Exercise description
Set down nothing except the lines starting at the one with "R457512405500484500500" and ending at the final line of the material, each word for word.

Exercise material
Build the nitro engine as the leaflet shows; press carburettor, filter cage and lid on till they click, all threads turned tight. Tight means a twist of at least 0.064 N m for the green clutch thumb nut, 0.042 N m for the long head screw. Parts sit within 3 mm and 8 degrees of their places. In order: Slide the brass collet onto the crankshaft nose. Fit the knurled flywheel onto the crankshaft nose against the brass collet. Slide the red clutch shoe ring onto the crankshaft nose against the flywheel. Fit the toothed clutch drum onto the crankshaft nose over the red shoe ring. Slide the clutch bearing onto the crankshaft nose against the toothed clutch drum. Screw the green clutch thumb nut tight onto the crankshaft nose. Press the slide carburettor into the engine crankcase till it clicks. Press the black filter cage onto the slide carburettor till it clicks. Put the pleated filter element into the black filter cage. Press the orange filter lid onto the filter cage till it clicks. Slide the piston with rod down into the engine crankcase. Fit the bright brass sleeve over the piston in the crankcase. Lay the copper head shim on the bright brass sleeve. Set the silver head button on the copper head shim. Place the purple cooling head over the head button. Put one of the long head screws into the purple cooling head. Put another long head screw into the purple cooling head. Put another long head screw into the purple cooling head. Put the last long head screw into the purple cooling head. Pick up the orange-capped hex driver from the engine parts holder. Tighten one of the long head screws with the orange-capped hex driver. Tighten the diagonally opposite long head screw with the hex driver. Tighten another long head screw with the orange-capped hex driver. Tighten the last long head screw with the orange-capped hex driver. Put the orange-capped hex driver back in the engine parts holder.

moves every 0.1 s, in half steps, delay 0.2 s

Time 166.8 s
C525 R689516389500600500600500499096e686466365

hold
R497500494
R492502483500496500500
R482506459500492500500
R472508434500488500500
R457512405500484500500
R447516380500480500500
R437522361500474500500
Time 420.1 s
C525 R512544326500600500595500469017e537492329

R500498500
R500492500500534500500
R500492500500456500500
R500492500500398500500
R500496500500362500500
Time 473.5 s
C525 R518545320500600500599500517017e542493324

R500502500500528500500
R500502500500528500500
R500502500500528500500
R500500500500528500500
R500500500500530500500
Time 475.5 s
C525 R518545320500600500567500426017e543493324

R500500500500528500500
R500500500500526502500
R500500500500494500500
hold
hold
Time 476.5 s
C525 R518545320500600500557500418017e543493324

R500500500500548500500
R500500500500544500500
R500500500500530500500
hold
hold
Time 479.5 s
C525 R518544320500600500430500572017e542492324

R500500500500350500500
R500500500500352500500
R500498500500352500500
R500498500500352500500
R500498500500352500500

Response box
R457512405500484500500
R447516380500480500500
R437522361500474500500
Time 420.1 s
C525 R512544326500600500595500469017e537492329

R500498500
R500492500500534500500
R500492500500456500500
R500492500500398500500
R500496500500362500500
Time 473.5 s
C525 R518545320500600500599500517017e542493324

R500502500500528500500
R500502500500528500500
R500502500500528500500
R500500500500528500500
R500500500500530500500
Time 475.5 s
C525 R518545320500600500567500426017e543493324

R500500500500528500500
R500500500500526502500
R500500500500494500500
hold
hold
Time 476.5 s
C525 R518545320500600500557500418017e543493324

R500500500500548500500
R500500500500544500500
R500500500500530500500
hold
hold
Time 479.5 s
C525 R518544320500600500430500572017e542492324

R500500500500350500500
R500500500500352500500
R500498500500352500500
R500498500500352500500
R500498500500352500500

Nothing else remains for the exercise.